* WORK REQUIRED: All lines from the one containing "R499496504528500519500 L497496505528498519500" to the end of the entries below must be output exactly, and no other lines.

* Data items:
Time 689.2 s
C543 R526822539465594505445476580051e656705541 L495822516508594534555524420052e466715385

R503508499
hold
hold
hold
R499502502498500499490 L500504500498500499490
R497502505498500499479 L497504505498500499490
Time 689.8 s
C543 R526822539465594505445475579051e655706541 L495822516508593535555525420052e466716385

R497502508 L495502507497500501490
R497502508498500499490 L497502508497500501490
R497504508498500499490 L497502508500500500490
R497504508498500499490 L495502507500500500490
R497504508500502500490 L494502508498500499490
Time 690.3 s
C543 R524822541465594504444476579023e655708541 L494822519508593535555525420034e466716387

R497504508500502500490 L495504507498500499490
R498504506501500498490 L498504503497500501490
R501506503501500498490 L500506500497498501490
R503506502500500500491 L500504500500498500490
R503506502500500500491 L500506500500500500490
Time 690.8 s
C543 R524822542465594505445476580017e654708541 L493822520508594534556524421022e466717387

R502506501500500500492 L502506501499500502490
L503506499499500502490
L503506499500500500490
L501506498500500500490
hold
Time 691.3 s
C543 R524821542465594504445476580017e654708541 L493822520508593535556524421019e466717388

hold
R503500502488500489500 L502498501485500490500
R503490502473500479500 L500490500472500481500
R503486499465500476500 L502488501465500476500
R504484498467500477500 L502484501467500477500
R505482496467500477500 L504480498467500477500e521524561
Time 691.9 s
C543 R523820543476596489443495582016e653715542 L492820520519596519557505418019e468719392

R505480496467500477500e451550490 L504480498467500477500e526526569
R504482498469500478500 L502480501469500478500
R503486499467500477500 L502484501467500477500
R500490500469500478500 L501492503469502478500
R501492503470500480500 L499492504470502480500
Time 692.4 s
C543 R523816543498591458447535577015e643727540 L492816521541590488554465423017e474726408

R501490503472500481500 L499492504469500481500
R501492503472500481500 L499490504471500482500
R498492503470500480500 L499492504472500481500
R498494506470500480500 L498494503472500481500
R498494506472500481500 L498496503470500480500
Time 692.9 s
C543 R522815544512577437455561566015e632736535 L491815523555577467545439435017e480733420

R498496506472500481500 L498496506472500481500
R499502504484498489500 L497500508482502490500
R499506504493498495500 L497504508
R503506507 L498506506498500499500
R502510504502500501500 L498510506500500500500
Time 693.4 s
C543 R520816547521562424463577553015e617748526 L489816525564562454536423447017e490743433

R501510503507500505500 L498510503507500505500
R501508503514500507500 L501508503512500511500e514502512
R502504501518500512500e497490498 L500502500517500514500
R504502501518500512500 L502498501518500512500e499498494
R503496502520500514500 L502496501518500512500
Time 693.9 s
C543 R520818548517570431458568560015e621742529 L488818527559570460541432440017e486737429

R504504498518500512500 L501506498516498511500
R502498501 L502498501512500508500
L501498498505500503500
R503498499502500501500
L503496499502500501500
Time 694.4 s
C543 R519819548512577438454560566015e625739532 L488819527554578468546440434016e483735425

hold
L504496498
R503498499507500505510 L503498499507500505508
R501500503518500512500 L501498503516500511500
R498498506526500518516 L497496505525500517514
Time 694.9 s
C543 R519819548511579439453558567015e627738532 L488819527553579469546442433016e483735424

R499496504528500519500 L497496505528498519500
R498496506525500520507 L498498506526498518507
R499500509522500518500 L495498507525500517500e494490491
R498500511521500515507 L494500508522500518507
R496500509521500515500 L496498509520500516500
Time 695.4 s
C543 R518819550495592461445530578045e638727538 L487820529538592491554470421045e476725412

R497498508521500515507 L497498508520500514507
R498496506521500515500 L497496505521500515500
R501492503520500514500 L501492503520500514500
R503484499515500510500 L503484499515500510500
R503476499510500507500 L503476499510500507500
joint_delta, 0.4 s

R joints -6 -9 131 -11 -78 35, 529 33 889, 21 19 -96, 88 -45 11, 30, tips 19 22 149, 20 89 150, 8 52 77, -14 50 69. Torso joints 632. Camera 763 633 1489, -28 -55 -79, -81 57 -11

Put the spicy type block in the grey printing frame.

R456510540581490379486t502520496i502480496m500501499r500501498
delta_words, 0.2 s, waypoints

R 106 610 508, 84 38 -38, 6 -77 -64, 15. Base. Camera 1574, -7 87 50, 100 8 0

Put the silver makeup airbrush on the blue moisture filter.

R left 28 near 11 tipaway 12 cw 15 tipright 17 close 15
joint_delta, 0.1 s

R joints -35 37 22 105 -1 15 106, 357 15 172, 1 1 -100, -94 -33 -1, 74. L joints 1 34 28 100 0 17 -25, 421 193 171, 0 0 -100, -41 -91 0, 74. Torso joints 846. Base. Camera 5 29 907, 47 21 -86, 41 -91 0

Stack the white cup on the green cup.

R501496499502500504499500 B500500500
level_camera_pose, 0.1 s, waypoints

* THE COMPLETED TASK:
R499496504528500519500 L497496505528498519500
R498496506525500520507 L498498506526498518507
R499500509522500518500 L495498507525500517500e494490491
R498500511521500515507 L494500508522500518507
R496500509521500515500 L496498509520500516500
Time 695.4 s
C543 R518819550495592461445530578045e638727538 L487820529538592491554470421045e476725412

R497498508521500515507 L497498508520500514507
R498496506521500515500 L497496505521500515500
R501492503520500514500 L501492503520500514500
R503484499515500510500 L503484499515500510500
R503476499510500507500 L503476499510500507500
joint_delta, 0.4 s

R joints -6 -9 131 -11 -78 35, 529 33 889, 21 19 -96, 88 -45 11, 30, tips 19 22 149, 20 89 150, 8 52 77, -14 50 69. Torso joints 632. Camera 763 633 1489, -28 -55 -79, -81 57 -11

Put the spicy type block in the grey printing frame.

R456510540581490379486t502520496i502480496m500501499r500501498
delta_words, 0.2 s, waypoints

R 106 610 508, 84 38 -38, 6 -77 -64, 15. Base. Camera 1574, -7 87 50, 100 8 0

Put the silver makeup airbrush on the blue moisture filter.

R left 28 near 11 tipaway 12 cw 15 tipright 17 close 15
joint_delta, 0.1 s

R joints -35 37 22 105 -1 15 106, 357 15 172, 1 1 -100, -94 -33 -1, 74. L joints 1 34 28 100 0 17 -25, 421 193 171, 0 0 -100, -41 -91 0, 74. Torso joints 846. Base. Camera 5 29 907, 47 21 -86, 41 -91 0

Stack the white cup on the green cup.

R501496499502500504499500 B500500500
level_camera_pose, 0.1 s, waypoints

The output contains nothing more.